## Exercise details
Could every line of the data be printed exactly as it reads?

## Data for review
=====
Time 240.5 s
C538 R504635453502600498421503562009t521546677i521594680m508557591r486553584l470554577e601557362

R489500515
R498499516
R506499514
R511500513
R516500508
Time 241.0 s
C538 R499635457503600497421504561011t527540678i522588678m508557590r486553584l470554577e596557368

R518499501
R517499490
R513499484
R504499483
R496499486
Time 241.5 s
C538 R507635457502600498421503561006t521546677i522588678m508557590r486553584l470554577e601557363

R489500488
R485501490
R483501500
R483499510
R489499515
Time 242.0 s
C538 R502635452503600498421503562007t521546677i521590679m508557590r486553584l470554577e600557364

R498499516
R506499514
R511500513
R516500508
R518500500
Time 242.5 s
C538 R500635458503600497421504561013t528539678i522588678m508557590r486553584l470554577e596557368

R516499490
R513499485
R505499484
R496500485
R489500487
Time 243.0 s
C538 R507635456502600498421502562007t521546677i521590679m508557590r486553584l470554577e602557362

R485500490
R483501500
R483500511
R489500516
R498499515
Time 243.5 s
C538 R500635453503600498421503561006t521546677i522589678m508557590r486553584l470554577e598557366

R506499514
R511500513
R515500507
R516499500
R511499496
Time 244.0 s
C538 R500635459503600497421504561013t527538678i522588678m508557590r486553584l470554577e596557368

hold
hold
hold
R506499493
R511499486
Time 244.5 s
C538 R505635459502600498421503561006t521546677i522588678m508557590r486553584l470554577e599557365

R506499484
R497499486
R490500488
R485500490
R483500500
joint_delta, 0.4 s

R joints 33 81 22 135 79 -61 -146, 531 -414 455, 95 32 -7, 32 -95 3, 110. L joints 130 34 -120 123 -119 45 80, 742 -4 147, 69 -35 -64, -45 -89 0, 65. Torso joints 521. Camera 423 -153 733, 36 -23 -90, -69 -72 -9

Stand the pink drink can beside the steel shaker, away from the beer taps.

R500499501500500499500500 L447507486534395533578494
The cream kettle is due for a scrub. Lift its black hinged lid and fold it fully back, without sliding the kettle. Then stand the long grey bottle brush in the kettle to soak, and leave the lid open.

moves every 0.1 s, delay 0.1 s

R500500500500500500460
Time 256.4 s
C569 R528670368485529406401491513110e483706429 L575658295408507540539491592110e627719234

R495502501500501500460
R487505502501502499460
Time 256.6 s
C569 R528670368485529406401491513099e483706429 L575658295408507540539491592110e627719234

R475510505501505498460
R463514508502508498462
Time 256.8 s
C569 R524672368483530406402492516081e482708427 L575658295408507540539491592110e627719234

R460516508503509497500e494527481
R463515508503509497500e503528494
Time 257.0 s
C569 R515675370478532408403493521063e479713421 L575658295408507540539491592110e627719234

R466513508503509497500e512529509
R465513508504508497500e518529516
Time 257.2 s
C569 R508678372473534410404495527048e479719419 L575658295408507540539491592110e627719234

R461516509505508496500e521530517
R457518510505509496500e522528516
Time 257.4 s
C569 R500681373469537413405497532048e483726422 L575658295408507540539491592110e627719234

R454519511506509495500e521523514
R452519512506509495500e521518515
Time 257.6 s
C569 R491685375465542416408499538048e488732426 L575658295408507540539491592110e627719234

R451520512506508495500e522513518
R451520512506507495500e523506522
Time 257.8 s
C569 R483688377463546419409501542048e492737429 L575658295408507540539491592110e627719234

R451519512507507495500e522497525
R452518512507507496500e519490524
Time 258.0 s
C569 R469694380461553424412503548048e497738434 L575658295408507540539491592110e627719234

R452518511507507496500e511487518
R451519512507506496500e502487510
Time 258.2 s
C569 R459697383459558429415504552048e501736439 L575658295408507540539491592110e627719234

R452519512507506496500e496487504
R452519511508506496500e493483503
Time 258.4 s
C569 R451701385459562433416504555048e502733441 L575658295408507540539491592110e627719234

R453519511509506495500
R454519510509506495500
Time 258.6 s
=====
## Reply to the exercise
Time 240.5 s
C538 R504635453502600498421503562009t521546677i521594680m508557591r486553584l470554577e601557362

R489500515
R498499516
R506499514
R511500513
R516500508
Time 241.0 s
C538 R499635457503600497421504561011t527540678i522588678m508557590r486553584l470554577e596557368

R518499501
R517499490
R513499484
R504499483
R496499486
Time 241.5 s
C538 R507635457502600498421503561006t521546677i522588678m508557590r486553584l470554577e601557363

R489500488
R485501490
R483501500
R483499510
R489499515
Time 242.0 s
C538 R502635452503600498421503562007t521546677i521590679m508557590r486553584l470554577e600557364

R498499516
R506499514
R511500513
R516500508
R518500500
Time 242.5 s
C538 R500635458503600497421504561013t528539678i522588678m508557590r486553584l470554577e596557368

R516499490
R513499485
R505499484
R496500485
R489500487
Time 243.0 s
C538 R507635456502600498421502562007t521546677i521590679m508557590r486553584l470554577e602557362

R485500490
R483501500
R483500511
R489500516
R498499515
Time 243.5 s
C538 R500635453503600498421503561006t521546677i522589678m508557590r486553584l470554577e598557366

R506499514
R511500513
R515500507
R516499500
R511499496
Time 244.0 s
C538 R500635459503600497421504561013t527538678i522588678m508557590r486553584l470554577e596557368

hold
hold
hold
R506499493
R511499486
Time 244.5 s
C538 R505635459502600498421503561006t521546677i522588678m508557590r486553584l470554577e599557365

R506499484
R497499486
R490500488
R485500490
R483500500
joint_delta, 0.4 s

R joints 33 81 22 135 79 -61 -146, 531 -414 455, 95 32 -7, 32 -95 3, 110. L joints 130 34 -120 123 -119 45 80, 742 -4 147, 69 -35 -64, -45 -89 0, 65. Torso joints 521. Camera 423 -153 733, 36 -23 -90, -69 -72 -9

Stand the pink drink can beside the steel shaker, away from the beer taps.

R500499501500500499500500 L447507486534395533578494
The cream kettle is due for a scrub. Lift its black hinged lid and fold it fully back, without sliding the kettle. Then stand the long grey bottle brush in the kettle to soak, and leave the lid open.

moves every 0.1 s, delay 0.1 s

R500500500500500500460
Time 256.4 s
C569 R528670368485529406401491513110e483706429 L575658295408507540539491592110e627719234

R495502501500501500460
R487505502501502499460
Time 256.6 s
C569 R528670368485529406401491513099e483706429 L575658295408507540539491592110e627719234

R475510505501505498460
R463514508502508498462
Time 256.8 s
C569 R524672368483530406402492516081e482708427 L575658295408507540539491592110e627719234

R460516508503509497500e494527481
R463515508503509497500e503528494
Time 257.0 s
C569 R515675370478532408403493521063e479713421 L575658295408507540539491592110e627719234

R466513508503509497500e512529509
R465513508504508497500e518529516
Time 257.2 s
C569 R508678372473534410404495527048e479719419 L575658295408507540539491592110e627719234

R461516509505508496500e521530517
R457518510505509496500e522528516
Time 257.4 s
C569 R500681373469537413405497532048e483726422 L575658295408507540539491592110e627719234

R454519511506509495500e521523514
R452519512506509495500e521518515
Time 257.6 s
C569 R491685375465542416408499538048e488732426 L575658295408507540539491592110e627719234

R451520512506508495500e522513518
R451520512506507495500e523506522
Time 257.8 s
C569 R483688377463546419409501542048e492737429 L575658295408507540539491592110e627719234

R451519512507507495500e522497525
R452518512507507496500e519490524
Time 258.0 s
C569 R469694380461553424412503548048e497738434 L575658295408507540539491592110e627719234

R452518511507507496500e511487518
R451519512507506496500e502487510
Time 258.2 s
C569 R459697383459558429415504552048e501736439 L575658295408507540539491592110e627719234

R452519512507506496500e496487504
R452519511508506496500e493483503
Time 258.4 s
C569 R451701385459562433416504555048e502733441 L575658295408507540539491592110e627719234

R453519511509506495500
R454519510509506495500
Time 258.6 s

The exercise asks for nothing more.